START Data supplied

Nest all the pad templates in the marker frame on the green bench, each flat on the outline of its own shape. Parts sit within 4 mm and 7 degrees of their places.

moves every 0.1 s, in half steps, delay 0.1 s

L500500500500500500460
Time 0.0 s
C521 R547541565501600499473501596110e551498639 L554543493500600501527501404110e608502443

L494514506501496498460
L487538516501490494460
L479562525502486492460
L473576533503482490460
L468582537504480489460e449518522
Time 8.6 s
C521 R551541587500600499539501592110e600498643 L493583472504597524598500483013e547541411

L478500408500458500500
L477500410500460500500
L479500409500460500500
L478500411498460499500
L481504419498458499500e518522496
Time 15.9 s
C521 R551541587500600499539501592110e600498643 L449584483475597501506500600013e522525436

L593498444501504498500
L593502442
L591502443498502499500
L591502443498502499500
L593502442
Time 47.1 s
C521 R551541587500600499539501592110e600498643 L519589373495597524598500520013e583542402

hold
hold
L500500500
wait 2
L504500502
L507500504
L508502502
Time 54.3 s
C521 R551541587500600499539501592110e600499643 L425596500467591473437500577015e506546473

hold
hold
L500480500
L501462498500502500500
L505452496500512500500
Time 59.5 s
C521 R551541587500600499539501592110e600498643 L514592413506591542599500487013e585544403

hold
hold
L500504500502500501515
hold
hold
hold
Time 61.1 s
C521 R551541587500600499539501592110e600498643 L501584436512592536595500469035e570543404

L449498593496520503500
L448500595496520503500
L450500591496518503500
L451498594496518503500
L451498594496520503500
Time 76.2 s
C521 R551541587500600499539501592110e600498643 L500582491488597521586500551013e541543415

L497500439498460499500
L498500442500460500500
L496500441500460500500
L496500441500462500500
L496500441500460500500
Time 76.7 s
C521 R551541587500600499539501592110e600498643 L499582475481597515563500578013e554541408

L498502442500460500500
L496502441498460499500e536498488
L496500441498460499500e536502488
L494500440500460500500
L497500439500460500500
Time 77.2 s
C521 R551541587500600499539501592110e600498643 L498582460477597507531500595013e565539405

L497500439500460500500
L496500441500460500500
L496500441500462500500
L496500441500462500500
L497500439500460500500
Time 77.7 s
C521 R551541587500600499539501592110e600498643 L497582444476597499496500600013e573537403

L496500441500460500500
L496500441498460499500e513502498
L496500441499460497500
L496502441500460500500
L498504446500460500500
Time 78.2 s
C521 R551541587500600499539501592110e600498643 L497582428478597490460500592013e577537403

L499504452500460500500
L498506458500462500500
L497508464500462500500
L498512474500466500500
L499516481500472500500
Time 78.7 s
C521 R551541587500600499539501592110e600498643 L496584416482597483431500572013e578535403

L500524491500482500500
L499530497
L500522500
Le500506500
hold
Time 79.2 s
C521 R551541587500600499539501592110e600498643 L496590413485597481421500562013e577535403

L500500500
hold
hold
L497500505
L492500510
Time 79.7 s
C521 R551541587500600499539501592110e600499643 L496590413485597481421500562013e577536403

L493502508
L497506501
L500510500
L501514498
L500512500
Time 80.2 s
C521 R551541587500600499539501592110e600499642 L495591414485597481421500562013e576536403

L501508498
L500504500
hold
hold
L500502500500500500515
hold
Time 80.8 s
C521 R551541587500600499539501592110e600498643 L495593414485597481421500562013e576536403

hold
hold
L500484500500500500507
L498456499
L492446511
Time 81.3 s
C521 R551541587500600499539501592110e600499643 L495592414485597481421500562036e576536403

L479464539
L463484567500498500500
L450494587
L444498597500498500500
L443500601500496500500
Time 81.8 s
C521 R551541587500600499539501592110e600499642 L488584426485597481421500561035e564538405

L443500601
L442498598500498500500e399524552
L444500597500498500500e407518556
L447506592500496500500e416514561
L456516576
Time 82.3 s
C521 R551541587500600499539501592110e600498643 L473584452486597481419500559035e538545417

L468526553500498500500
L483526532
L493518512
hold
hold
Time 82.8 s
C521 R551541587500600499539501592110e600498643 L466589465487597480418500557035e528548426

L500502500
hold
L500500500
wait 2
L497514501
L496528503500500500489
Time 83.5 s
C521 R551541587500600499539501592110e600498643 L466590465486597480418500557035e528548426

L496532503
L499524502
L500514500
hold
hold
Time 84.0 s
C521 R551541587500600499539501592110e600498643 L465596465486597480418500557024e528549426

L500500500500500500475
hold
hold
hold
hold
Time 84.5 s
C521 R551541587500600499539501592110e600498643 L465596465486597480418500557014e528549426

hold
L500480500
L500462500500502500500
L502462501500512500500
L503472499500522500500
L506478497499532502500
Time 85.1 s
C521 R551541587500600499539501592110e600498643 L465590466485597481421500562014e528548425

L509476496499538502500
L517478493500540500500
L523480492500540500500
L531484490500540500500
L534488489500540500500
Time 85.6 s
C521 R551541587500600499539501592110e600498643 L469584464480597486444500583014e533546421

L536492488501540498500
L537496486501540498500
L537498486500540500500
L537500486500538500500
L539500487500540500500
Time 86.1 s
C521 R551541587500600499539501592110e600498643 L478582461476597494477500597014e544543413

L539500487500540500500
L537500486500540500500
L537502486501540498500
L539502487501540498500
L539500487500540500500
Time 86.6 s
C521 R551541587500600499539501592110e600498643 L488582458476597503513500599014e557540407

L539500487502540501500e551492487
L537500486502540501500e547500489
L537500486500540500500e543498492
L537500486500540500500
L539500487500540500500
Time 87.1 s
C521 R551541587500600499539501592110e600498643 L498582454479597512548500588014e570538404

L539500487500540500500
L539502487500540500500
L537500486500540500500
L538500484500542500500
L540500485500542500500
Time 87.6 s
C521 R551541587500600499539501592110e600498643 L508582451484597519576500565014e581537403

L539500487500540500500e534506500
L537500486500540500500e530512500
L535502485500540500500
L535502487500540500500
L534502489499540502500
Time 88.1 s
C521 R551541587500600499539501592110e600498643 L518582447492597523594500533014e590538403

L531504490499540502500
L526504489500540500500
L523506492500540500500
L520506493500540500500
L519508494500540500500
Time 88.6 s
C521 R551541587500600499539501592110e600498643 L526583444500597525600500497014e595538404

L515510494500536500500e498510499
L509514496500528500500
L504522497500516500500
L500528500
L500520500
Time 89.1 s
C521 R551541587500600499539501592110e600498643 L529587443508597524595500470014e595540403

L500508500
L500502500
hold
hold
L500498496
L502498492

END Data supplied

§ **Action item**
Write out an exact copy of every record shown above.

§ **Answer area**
Nest all the pad templates in the marker frame on the green bench, each flat on the outline of its own shape. Parts sit within 4 mm and 7 degrees of their places.

moves every 0.1 s, in half steps, delay 0.1 s

L500500500500500500460
Time 0.0 s
C521 R547541565501600499473501596110e551498639 L554543493500600501527501404110e608502443

L494514506501496498460
L487538516501490494460
L479562525502486492460
L473576533503482490460
L468582537504480489460e449518522
Time 8.6 s
C521 R551541587500600499539501592110e600498643 L493583472504597524598500483013e547541411

L478500408500458500500
L477500410500460500500
L479500409500460500500
L478500411498460499500
L481504419498458499500e518522496
Time 15.9 s
C521 R551541587500600499539501592110e600498643 L449584483475597501506500600013e522525436

L593498444501504498500
L593502442
L591502443498502499500
L591502443498502499500
L593502442
Time 47.1 s
C521 R551541587500600499539501592110e600498643 L519589373495597524598500520013e583542402

hold
hold
L500500500
wait 2
L504500502
L507500504
L508502502
Time 54.3 s
C521 R551541587500600499539501592110e600499643 L425596500467591473437500577015e506546473

hold
hold
L500480500
L501462498500502500500
L505452496500512500500
Time 59.5 s
C521 R551541587500600499539501592110e600498643 L514592413506591542599500487013e585544403

hold
hold
L500504500502500501515
hold
hold
hold
Time 61.1 s
C521 R551541587500600499539501592110e600498643 L501584436512592536595500469035e570543404

L449498593496520503500
L448500595496520503500
L450500591496518503500
L451498594496518503500
L451498594496520503500
Time 76.2 s
C521 R551541587500600499539501592110e600498643 L500582491488597521586500551013e541543415

L497500439498460499500
L498500442500460500500
L496500441500460500500
L496500441500462500500
L496500441500460500500
Time 76.7 s
C521 R551541587500600499539501592110e600498643 L499582475481597515563500578013e554541408

L498502442500460500500
L496502441498460499500e536498488
L496500441498460499500e536502488
L494500440500460500500
L497500439500460500500
Time 77.2 s
C521 R551541587500600499539501592110e600498643 L498582460477597507531500595013e565539405

L497500439500460500500
L496500441500460500500
L496500441500462500500
L496500441500462500500
L497500439500460500500
Time 77.7 s
C521 R551541587500600499539501592110e600498643 L497582444476597499496500600013e573537403

L496500441500460500500
L496500441498460499500e513502498
L496500441499460497500
L496502441500460500500
L498504446500460500500
Time 78.2 s
C521 R551541587500600499539501592110e600498643 L497582428478597490460500592013e577537403

L499504452500460500500
L498506458500462500500
L497508464500462500500
L498512474500466500500
L499516481500472500500
Time 78.7 s
C521 R551541587500600499539501592110e600498643 L496584416482597483431500572013e578535403

L500524491500482500500
L499530497
L500522500
Le500506500
hold
Time 79.2 s
C521 R551541587500600499539501592110e600498643 L496590413485597481421500562013e577535403

L500500500
hold
hold
L497500505
L492500510
Time 79.7 s
C521 R551541587500600499539501592110e600499643 L496590413485597481421500562013e577536403

L493502508
L497506501
L500510500
L501514498
L500512500
Time 80.2 s
C521 R551541587500600499539501592110e600499642 L495591414485597481421500562013e576536403

L501508498
L500504500
hold
hold
L500502500500500500515
hold
Time 80.8 s
C521 R551541587500600499539501592110e600498643 L495593414485597481421500562013e576536403

hold
hold
L500484500500500500507
L498456499
L492446511
Time 81.3 s
C521 R551541587500600499539501592110e600499643 L495592414485597481421500562036e576536403

L479464539
L463484567500498500500
L450494587
L444498597500498500500
L443500601500496500500
Time 81.8 s
C521 R551541587500600499539501592110e600499642 L488584426485597481421500561035e564538405

L443500601
L442498598500498500500e399524552
L444500597500498500500e407518556
L447506592500496500500e416514561
L456516576
Time 82.3 s
C521 R551541587500600499539501592110e600498643 L473584452486597481419500559035e538545417

L468526553500498500500
L483526532
L493518512
hold
hold
Time 82.8 s
C521 R551541587500600499539501592110e600498643 L466589465487597480418500557035e528548426

L500502500
hold
L500500500
wait 2
L497514501
L496528503500500500489
Time 83.5 s
C521 R551541587500600499539501592110e600498643 L466590465486597480418500557035e528548426

L496532503
L499524502
L500514500
hold
hold
Time 84.0 s
C521 R551541587500600499539501592110e600498643 L465596465486597480418500557024e528549426

L500500500500500500475
hold
hold
hold
hold
Time 84.5 s
C521 R551541587500600499539501592110e600498643 L465596465486597480418500557014e528549426

hold
L500480500
L500462500500502500500
L502462501500512500500
L503472499500522500500
L506478497499532502500
Time 85.1 s
C521 R551541587500600499539501592110e600498643 L465590466485597481421500562014e528548425

L509476496499538502500
L517478493500540500500
L523480492500540500500
L531484490500540500500
L534488489500540500500
Time 85.6 s
C521 R551541587500600499539501592110e600498643 L469584464480597486444500583014e533546421

L536492488501540498500
L537496486501540498500
L537498486500540500500
L537500486500538500500
L539500487500540500500
Time 86.1 s
C521 R551541587500600499539501592110e600498643 L478582461476597494477500597014e544543413

L539500487500540500500
L537500486500540500500
L537502486501540498500
L539502487501540498500
L539500487500540500500
Time 86.6 s
C521 R551541587500600499539501592110e600498643 L488582458476597503513500599014e557540407

L539500487502540501500e551492487
L537500486502540501500e547500489
L537500486500540500500e543498492
L537500486500540500500
L539500487500540500500
Time 87.1 s
C521 R551541587500600499539501592110e600498643 L498582454479597512548500588014e570538404

L539500487500540500500
L539502487500540500500
L537500486500540500500
L538500484500542500500
L540500485500542500500
Time 87.6 s
C521 R551541587500600499539501592110e600498643 L508582451484597519576500565014e581537403

L539500487500540500500e534506500
L537500486500540500500e530512500
L535502485500540500500
L535502487500540500500
L534502489499540502500
Time 88.1 s
C521 R551541587500600499539501592110e600498643 L518582447492597523594500533014e590538403

L531504490499540502500
L526504489500540500500
L523506492500540500500
L520506493500540500500
L519508494500540500500
Time 88.6 s
C521 R551541587500600499539501592110e600498643 L526583444500597525600500497014e595538404

L515510494500536500500e498510499
L509514496500528500500
L504522497500516500500
L500528500
L500520500
Time 89.1 s
C521 R551541587500600499539501592110e600498643 L529587443508597524595500470014e595540403

L500508500
L500502500
hold
hold
L500498496
L502498492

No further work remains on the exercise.